Histórico



No dia 15 de fevereiro de 1990 um grupo de servidores se uniram para criar uma entidade que representasse os servidores penitenciários da região Noroeste.

Esse grupo não sabia que a entidade que nascia humilde, apenas para defender os interesses e direitos do pessoal do interior, se tornaria um grande sindicato de agentes penitenciários da América Latina.

A primeira sede, alugada, era um barracão na antiga Serraria Brasil na baixada da Vila Independência, em Bauru. Depois, seu último endereço alugado, a casa acanhada de piso torto, com móveis improvisados, portinhola de madeira na recepção e quintal com muros de tijolos carcomidos pelo tempo. Nessa época abrimos as primeiras subsedes em Pirajuí e em seguida a de Serrana.

A casa da rua Saint Martin foi durante anos a sede do SINDCOP. As assembleias eram realizadas no quintal, onde os servidores se acomodavam para deliberarem sobre seus interesses, e as angústias da época.

Esses lugares simples (sede e subsedes) foram palcos de debates acirrados e de um aprendizado difícil, muitas vezes dolorido como a greve de 2004.

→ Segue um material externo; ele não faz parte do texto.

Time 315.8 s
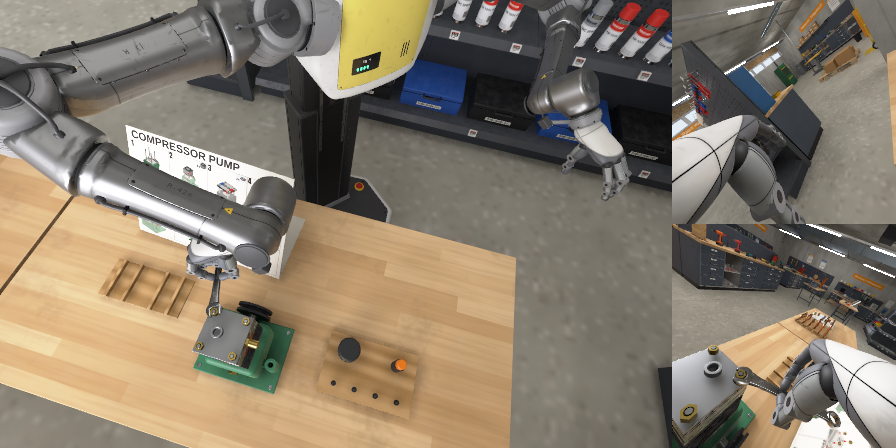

Foram também pontos de partida para momentos de muita coragem, como na megarebelião de 2006, quando somente depois de percorrer todas as unidades prisionais da região, os diretores se deram conta do risco e retiram (pela primeira e única vez) a placa com o nome da entidade que ficava na frente da sede. Fizeram isso porque temiam represálias do crime organizado.

No começo da caminhada a diretoria não dispunha de veículo próprio e as viagens eram feitas nos veículos pessoais dos diretores.

Não era possível ir muito longe por causa da falta de dinheiro. As mobilizações e lutas eram restritas a São Paulo.

O sindicato atuava isolado, sem respaldo de entidades de graus superiores e sem apoio político.

Democraticamente os diretores foram mudando a cada nova eleição e a entidade foi crescendo naturalmente.

Sempre preocupados em ter uma reserva econômica, o sindicato em meados dos anos de 2000 fez a compra, em várias prestações mensais, do terreno na rua Manuel Bento da Cruz. Anos mais tarde, com o terreno pago iniciou-se a construção da sede da entidade.

Depois da sede concluída veio a compra do primeiro veículo – um Fiat Uno. Começou então as primeiras viagens longas.

A filiação à primeira central permitiu a capacitação da diretoria e a ampliação da luta.

O SINDCOP não parou de crescer.

Profissionalizou o jurídico, a comunicação, investiu em novas subsedes e pontos de apoio aos filiados (já somam oito) e conquistou um número razoável de associados, se tornando uma das entidades mais respeitadas do país.

Graças ao SINDCOP a luta do servidor penitenciário saiu do anonimato. Protestos contra as Reformas da Previdência e Trabalhistas colocaram a entidade em destaque na imprensa nacional.

Ações do sindicato permitiram a construção de uma nova identidade do servidor penitenciário.

Agora, somos fortes, unidos e respeitados. Temos uma diretoria atuante que não mede esforços para protestar, se mobilizar e se deslocar para os mais variados pontos do país, para debater, defender e assegurar os direitos dos servidores.

Tudo isso, sem contribuição sindical e com o trabalho voluntário de servidores que não se afastaram de seus cargos para lutar pelo coletivo.

Nos últimos anos, o SINDCOP ganhou uma nova sede, moderna e bem equipada com uma diretoria atuante e capacitada.

Chegamos até aqui sem dívidas, trabalhando com seriedade e ética e com muito respeito a confiança que os filiados depositam na entidade, mas ainda não estamos satisfeitos. 

Queremos melhorar ainda mais os serviços prestados aos nossos filiados e também deixá-lo mais seguro neste tempo de crise, de precarização dos serviços públicos e de ameaça de privatização do sistema penitenciário.

Agora a luta é outra, mas podem ter certeza que colocaremos toda a nossa estrutura a disposição daqueles que querem continuar lutando conosco. Queremos chegar aos 30 anos ainda mais fortes.

Por isso, neste aniversário de 29 anos, convidamos toda a categoria a somar, participar e se engajar na defesa dos nossos interesses. Daqui para frente muitos serão surpreendidos pelas ações do SINDCOP e com certeza todos os servidores, filiados ou não, sentirão orgulho da função que desempenham.